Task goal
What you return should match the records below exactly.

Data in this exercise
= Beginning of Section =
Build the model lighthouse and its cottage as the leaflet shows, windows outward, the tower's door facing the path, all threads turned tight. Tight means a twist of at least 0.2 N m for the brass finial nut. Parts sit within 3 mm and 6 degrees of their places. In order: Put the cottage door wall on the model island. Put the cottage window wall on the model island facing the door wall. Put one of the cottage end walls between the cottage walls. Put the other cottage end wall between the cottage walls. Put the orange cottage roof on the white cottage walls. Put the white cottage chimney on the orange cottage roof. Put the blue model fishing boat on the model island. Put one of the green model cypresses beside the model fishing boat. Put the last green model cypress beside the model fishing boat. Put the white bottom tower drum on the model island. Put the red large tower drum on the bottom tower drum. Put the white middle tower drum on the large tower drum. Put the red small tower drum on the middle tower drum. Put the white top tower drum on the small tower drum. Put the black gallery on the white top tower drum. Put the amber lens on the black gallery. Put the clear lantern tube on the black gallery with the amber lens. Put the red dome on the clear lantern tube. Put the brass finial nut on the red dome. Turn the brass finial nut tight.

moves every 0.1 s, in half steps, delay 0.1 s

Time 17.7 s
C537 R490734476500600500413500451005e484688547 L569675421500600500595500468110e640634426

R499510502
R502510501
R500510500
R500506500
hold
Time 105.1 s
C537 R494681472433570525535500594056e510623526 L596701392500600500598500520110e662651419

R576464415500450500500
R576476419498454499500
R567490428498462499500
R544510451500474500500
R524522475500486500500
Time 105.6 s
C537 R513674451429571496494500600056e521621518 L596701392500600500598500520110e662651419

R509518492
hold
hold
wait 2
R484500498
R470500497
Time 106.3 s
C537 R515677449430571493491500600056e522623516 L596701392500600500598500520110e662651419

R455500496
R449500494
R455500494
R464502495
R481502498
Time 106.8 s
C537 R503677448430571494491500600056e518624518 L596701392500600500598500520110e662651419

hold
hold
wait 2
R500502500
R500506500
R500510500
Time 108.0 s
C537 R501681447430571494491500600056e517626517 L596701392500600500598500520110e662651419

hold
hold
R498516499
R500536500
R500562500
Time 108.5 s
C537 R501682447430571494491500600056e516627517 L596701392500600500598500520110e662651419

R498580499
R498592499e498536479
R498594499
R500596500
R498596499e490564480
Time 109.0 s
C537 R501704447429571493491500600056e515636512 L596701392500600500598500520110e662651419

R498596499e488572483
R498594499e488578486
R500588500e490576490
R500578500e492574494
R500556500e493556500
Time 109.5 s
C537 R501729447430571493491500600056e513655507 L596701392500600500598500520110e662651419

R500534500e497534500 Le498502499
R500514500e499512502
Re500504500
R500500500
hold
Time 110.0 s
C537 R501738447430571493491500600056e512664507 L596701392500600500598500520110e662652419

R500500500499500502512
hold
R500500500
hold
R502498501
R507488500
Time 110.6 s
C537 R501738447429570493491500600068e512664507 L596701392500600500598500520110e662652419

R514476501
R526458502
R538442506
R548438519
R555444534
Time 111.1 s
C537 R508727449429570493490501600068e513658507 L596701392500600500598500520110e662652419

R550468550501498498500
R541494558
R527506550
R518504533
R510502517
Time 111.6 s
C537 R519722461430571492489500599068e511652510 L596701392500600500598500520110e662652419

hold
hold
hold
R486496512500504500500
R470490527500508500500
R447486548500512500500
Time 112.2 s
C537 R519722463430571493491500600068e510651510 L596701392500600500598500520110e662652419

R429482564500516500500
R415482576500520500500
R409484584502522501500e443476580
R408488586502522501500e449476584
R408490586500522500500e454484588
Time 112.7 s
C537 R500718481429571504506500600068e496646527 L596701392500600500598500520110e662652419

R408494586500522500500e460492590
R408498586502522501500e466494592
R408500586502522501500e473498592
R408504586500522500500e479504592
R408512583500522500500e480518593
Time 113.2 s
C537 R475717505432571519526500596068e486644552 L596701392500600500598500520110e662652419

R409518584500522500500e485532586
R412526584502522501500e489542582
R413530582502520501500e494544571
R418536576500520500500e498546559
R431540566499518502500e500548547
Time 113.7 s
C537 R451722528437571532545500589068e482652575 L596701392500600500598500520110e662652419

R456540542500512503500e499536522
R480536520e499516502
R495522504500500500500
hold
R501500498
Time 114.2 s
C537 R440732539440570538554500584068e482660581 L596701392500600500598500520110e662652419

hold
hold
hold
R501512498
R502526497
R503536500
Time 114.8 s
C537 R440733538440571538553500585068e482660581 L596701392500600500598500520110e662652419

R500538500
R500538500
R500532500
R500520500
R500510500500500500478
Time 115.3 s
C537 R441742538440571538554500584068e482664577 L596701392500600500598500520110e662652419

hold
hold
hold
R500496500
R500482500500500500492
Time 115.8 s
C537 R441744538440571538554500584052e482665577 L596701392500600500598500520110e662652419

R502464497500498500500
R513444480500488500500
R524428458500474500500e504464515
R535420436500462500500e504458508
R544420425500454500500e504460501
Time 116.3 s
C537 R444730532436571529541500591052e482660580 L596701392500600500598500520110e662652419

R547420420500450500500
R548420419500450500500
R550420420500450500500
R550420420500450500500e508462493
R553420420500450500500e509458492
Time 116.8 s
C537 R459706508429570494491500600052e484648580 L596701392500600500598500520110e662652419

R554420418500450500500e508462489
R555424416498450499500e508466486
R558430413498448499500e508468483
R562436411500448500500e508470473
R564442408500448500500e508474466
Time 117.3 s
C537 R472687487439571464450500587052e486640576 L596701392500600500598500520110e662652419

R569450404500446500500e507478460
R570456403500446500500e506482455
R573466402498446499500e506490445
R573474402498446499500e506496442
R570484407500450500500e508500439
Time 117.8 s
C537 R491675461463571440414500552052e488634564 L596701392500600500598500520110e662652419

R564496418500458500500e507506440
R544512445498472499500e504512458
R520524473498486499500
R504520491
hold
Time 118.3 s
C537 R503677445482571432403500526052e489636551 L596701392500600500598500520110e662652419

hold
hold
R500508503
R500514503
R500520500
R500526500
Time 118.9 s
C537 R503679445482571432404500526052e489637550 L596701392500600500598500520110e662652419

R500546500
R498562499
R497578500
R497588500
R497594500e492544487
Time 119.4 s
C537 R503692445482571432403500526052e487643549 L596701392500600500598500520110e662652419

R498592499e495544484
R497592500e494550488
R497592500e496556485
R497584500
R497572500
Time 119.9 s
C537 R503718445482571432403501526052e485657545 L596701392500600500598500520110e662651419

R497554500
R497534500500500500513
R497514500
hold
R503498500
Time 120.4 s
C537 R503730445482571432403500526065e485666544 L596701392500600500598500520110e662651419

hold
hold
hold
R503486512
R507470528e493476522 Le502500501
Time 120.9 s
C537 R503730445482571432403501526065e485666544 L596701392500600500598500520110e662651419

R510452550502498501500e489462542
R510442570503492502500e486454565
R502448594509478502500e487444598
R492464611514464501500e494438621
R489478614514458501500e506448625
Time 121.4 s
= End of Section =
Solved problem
Build the model lighthouse and its cottage as the leaflet shows, windows outward, the tower's door facing the path, all threads turned tight. Tight means a twist of at least 0.2 N m for the brass finial nut. Parts sit within 3 mm and 6 degrees of their places. In order: Put the cottage door wall on the model island. Put the cottage window wall on the model island facing the door wall. Put one of the cottage end walls between the cottage walls. Put the other cottage end wall between the cottage walls. Put the orange cottage roof on the white cottage walls. Put the white cottage chimney on the orange cottage roof. Put the blue model fishing boat on the model island. Put one of the green model cypresses beside the model fishing boat. Put the last green model cypress beside the model fishing boat. Put the white bottom tower drum on the model island. Put the red large tower drum on the bottom tower drum. Put the white middle tower drum on the large tower drum. Put the red small tower drum on the middle tower drum. Put the white top tower drum on the small tower drum. Put the black gallery on the white top tower drum. Put the amber lens on the black gallery. Put the clear lantern tube on the black gallery with the amber lens. Put the red dome on the clear lantern tube. Put the brass finial nut on the red dome. Turn the brass finial nut tight.

moves every 0.1 s, in half steps, delay 0.1 s

Time 17.7 s
C537 R490734476500600500413500451005e484688547 L569675421500600500595500468110e640634426

R499510502
R502510501
R500510500
R500506500
hold
Time 105.1 s
C537 R494681472433570525535500594056e510623526 L596701392500600500598500520110e662651419

R576464415500450500500
R576476419498454499500
R567490428498462499500
R544510451500474500500
R524522475500486500500
Time 105.6 s
C537 R513674451429571496494500600056e521621518 L596701392500600500598500520110e662651419

R509518492
hold
hold
wait 2
R484500498
R470500497
Time 106.3 s
C537 R515677449430571493491500600056e522623516 L596701392500600500598500520110e662651419

R455500496
R449500494
R455500494
R464502495
R481502498
Time 106.8 s
C537 R503677448430571494491500600056e518624518 L596701392500600500598500520110e662651419

hold
hold
wait 2
R500502500
R500506500
R500510500
Time 108.0 s
C537 R501681447430571494491500600056e517626517 L596701392500600500598500520110e662651419

hold
hold
R498516499
R500536500
R500562500
Time 108.5 s
C537 R501682447430571494491500600056e516627517 L596701392500600500598500520110e662651419

R498580499
R498592499e498536479
R498594499
R500596500
R498596499e490564480
Time 109.0 s
C537 R501704447429571493491500600056e515636512 L596701392500600500598500520110e662651419

R498596499e488572483
R498594499e488578486
R500588500e490576490
R500578500e492574494
R500556500e493556500
Time 109.5 s
C537 R501729447430571493491500600056e513655507 L596701392500600500598500520110e662651419

R500534500e497534500 Le498502499
R500514500e499512502
Re500504500
R500500500
hold
Time 110.0 s
C537 R501738447430571493491500600056e512664507 L596701392500600500598500520110e662652419

R500500500499500502512
hold
R500500500
hold
R502498501
R507488500
Time 110.6 s
C537 R501738447429570493491500600068e512664507 L596701392500600500598500520110e662652419

R514476501
R526458502
R538442506
R548438519
R555444534
Time 111.1 s
C537 R508727449429570493490501600068e513658507 L596701392500600500598500520110e662652419

R550468550501498498500
R541494558
R527506550
R518504533
R510502517
Time 111.6 s
C537 R519722461430571492489500599068e511652510 L596701392500600500598500520110e662652419

hold
hold
hold
R486496512500504500500
R470490527500508500500
R447486548500512500500
Time 112.2 s
C537 R519722463430571493491500600068e510651510 L596701392500600500598500520110e662652419

R429482564500516500500
R415482576500520500500
R409484584502522501500e443476580
R408488586502522501500e449476584
R408490586500522500500e454484588
Time 112.7 s
C537 R500718481429571504506500600068e496646527 L596701392500600500598500520110e662652419

R408494586500522500500e460492590
R408498586502522501500e466494592
R408500586502522501500e473498592
R408504586500522500500e479504592
R408512583500522500500e480518593
Time 113.2 s
C537 R475717505432571519526500596068e486644552 L596701392500600500598500520110e662652419

R409518584500522500500e485532586
R412526584502522501500e489542582
R413530582502520501500e494544571
R418536576500520500500e498546559
R431540566499518502500e500548547
Time 113.7 s
C537 R451722528437571532545500589068e482652575 L596701392500600500598500520110e662652419

R456540542500512503500e499536522
R480536520e499516502
R495522504500500500500
hold
R501500498
Time 114.2 s
C537 R440732539440570538554500584068e482660581 L596701392500600500598500520110e662652419

hold
hold
hold
R501512498
R502526497
R503536500
Time 114.8 s
C537 R440733538440571538553500585068e482660581 L596701392500600500598500520110e662652419

R500538500
R500538500
R500532500
R500520500
R500510500500500500478
Time 115.3 s
C537 R441742538440571538554500584068e482664577 L596701392500600500598500520110e662652419

hold
hold
hold
R500496500
R500482500500500500492
Time 115.8 s
C537 R441744538440571538554500584052e482665577 L596701392500600500598500520110e662652419

R502464497500498500500
R513444480500488500500
R524428458500474500500e504464515
R535420436500462500500e504458508
R544420425500454500500e504460501
Time 116.3 s
C537 R444730532436571529541500591052e482660580 L596701392500600500598500520110e662652419

R547420420500450500500
R548420419500450500500
R550420420500450500500
R550420420500450500500e508462493
R553420420500450500500e509458492
Time 116.8 s
C537 R459706508429570494491500600052e484648580 L596701392500600500598500520110e662652419

R554420418500450500500e508462489
R555424416498450499500e508466486
R558430413498448499500e508468483
R562436411500448500500e508470473
R564442408500448500500e508474466
Time 117.3 s
C537 R472687487439571464450500587052e486640576 L596701392500600500598500520110e662652419

R569450404500446500500e507478460
R570456403500446500500e506482455
R573466402498446499500e506490445
R573474402498446499500e506496442
R570484407500450500500e508500439
Time 117.8 s
C537 R491675461463571440414500552052e488634564 L596701392500600500598500520110e662652419

R564496418500458500500e507506440
R544512445498472499500e504512458
R520524473498486499500
R504520491
hold
Time 118.3 s
C537 R503677445482571432403500526052e489636551 L596701392500600500598500520110e662652419

hold
hold
R500508503
R500514503
R500520500
R500526500
Time 118.9 s
C537 R503679445482571432404500526052e489637550 L596701392500600500598500520110e662652419

R500546500
R498562499
R497578500
R497588500
R497594500e492544487
Time 119.4 s
C537 R503692445482571432403500526052e487643549 L596701392500600500598500520110e662652419

R498592499e495544484
R497592500e494550488
R497592500e496556485
R497584500
R497572500
Time 119.9 s
C537 R503718445482571432403501526052e485657545 L596701392500600500598500520110e662651419

R497554500
R497534500500500500513
R497514500
hold
R503498500
Time 120.4 s
C537 R503730445482571432403500526065e485666544 L596701392500600500598500520110e662651419

hold
hold
hold
R503486512
R507470528e493476522 Le502500501
Time 120.9 s
C537 R503730445482571432403501526065e485666544 L596701392500600500598500520110e662651419

R510452550502498501500e489462542
R510442570503492502500e486454565
R502448594509478502500e487444598
R492464611514464501500e494438621
R489478614514458501500e506448625
Time 121.4 s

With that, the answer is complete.